Skylar Dahl

Personal information
- Full name: Skylar Meilin Dahl
- Nickname: Sky
- Born: June 1, 2003 (age 23) Minneapolis, Minnesota, U.S.
- Education: University of Virginia
- Height: 5 ft 10 in (178 cm)

Sport
- Country: United States
- Sport: Pararowing
- Disability: Clubfoot
- Disability class: PR3

Medal record
Pararowing
Representing the United States
Paralympic Games
| Silver medal – second place | 2024 Paris | PR3 Mix4+ |
World Championships
| Gold medal – first place | 2026 Amsterdam | PR3 Mix4+ |
| Silver medal – second place | 2023 Belgrade | PR3 Mix4+ |

= Skylar Dahl =

American Paralympic rower

Skylar Meilin Dahl (born June 1, 2003) is an American pararower. She represented the United States at the 2024 Summer Paralympics.
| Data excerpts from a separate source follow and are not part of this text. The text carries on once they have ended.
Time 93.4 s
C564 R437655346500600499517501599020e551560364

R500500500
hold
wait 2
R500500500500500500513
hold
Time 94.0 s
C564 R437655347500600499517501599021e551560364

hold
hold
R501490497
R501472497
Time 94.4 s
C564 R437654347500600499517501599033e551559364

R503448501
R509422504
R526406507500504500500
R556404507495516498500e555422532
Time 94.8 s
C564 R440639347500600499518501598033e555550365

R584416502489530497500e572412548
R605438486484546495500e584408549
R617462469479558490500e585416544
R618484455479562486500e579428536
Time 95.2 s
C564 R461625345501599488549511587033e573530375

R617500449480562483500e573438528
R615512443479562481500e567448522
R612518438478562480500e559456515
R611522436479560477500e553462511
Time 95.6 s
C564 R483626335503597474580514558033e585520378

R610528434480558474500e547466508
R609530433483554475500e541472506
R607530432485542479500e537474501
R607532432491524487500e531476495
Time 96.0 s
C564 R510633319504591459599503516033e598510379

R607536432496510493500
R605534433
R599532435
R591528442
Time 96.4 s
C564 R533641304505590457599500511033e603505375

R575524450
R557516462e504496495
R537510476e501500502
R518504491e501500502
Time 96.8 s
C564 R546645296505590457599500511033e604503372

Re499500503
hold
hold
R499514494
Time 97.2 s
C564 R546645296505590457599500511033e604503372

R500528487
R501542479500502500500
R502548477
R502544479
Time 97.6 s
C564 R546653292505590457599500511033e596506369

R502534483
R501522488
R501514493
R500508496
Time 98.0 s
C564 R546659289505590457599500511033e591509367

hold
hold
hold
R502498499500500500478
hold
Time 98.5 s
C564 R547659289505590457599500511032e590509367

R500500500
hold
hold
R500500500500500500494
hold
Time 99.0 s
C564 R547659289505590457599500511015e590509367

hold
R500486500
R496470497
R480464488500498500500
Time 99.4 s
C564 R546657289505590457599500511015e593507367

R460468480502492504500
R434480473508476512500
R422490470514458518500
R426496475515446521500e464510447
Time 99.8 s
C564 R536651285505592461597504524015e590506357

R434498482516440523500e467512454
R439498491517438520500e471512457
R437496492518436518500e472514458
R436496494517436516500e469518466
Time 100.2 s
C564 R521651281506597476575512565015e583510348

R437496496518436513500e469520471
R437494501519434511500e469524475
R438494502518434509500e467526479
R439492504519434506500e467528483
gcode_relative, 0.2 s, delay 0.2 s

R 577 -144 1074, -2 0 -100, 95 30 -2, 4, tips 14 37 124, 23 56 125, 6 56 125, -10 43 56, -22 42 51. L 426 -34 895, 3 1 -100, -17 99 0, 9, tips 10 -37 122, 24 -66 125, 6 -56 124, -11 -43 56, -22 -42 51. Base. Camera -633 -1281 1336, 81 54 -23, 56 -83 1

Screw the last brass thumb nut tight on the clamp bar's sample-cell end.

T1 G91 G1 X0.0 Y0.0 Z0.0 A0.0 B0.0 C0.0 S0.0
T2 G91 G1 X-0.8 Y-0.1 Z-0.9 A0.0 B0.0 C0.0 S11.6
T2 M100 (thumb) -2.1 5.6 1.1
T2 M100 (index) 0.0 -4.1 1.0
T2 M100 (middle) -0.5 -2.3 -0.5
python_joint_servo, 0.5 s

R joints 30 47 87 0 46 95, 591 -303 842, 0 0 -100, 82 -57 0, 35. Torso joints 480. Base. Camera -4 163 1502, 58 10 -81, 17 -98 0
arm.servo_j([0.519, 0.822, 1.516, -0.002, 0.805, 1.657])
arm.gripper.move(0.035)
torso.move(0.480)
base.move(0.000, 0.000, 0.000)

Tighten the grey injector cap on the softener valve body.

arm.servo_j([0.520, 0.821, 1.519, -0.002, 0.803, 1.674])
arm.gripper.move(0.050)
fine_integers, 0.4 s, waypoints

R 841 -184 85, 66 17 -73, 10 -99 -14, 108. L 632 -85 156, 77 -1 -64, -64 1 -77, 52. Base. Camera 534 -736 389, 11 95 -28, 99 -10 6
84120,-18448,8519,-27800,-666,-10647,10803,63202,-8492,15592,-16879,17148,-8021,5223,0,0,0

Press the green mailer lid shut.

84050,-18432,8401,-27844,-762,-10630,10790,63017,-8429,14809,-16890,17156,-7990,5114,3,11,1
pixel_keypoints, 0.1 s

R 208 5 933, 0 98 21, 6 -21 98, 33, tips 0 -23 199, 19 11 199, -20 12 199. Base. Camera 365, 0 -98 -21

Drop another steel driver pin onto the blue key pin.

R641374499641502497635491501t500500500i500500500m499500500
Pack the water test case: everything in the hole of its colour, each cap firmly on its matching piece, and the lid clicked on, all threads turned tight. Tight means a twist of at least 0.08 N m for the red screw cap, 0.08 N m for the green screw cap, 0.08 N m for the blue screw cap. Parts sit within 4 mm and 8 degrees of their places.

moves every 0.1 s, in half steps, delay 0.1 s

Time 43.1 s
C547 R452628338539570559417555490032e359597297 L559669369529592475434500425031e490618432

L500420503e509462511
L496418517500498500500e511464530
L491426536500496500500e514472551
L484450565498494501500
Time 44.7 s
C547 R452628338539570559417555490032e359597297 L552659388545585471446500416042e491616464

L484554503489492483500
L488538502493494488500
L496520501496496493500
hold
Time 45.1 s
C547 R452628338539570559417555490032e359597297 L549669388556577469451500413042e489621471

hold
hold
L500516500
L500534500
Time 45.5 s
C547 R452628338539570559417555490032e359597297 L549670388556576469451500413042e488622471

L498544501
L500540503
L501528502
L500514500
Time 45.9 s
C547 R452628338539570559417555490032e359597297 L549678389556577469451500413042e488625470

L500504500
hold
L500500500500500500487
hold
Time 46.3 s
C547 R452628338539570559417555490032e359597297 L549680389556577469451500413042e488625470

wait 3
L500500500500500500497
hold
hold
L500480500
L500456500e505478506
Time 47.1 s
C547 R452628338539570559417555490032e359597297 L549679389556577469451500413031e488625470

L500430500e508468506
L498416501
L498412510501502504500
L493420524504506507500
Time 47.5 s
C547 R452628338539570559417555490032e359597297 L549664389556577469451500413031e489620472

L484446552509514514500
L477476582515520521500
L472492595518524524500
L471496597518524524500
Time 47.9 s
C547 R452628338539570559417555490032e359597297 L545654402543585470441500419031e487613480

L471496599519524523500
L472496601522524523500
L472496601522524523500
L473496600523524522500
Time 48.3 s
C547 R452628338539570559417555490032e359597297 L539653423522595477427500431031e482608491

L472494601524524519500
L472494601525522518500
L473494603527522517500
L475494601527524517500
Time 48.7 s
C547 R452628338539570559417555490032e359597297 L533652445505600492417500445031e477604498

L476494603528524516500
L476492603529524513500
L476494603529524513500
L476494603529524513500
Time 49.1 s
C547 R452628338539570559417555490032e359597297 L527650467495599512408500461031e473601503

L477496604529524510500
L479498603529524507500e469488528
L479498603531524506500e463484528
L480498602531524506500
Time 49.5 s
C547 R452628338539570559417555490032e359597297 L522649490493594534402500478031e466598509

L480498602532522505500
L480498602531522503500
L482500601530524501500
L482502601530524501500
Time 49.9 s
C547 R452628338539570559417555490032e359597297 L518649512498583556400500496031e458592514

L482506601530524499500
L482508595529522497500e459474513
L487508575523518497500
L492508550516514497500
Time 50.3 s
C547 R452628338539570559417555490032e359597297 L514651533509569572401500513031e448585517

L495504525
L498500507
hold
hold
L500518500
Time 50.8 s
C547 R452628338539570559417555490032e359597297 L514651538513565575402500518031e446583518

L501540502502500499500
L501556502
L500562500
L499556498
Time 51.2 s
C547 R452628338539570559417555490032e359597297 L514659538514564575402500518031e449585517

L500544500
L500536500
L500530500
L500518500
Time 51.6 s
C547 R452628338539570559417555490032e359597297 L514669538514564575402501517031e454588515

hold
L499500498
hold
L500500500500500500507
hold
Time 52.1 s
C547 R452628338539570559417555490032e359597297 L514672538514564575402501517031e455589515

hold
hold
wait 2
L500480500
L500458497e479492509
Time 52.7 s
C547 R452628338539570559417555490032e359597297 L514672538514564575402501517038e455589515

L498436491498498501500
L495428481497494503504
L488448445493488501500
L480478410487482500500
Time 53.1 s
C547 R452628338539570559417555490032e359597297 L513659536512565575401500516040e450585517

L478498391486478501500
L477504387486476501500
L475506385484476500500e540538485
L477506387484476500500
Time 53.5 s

==Early life and education==
Dahl was born to Andy and Kari Dahl. Her father played college basketball at Southern Utah University and Augustana University. She was born with bilateral clubfeet.

She attended Centennial High School in Blaine, Minnesota. She started rowing her freshman year of high school after an injury to her foot ended her basketball career. She rowed at the Twin Cities Youth Center for three years. She attends the University of Virginia and is majoring in psychology.

==Career==
Dahl made her international debut for the United States at the 2023 World Rowing Championships and won a silver medal in the PR3 Mixed coxed four event with a time of 7:25.01.

On January 17, 2024, she was selected to represent the United States at the 2024 Summer Paralympics. She won a silver medal in the mixed coxed four event.

She competed at the 2026 World Rowing Championships and won a gold medal in the PR3 Mixed coxed four event with a time of 6:46.60, finishing 1.27 seconds ahead of Great Britain. This marked the first title for the U.S. in the event at the World Rowing Championships, ending Great Britain's 15-year winning streak.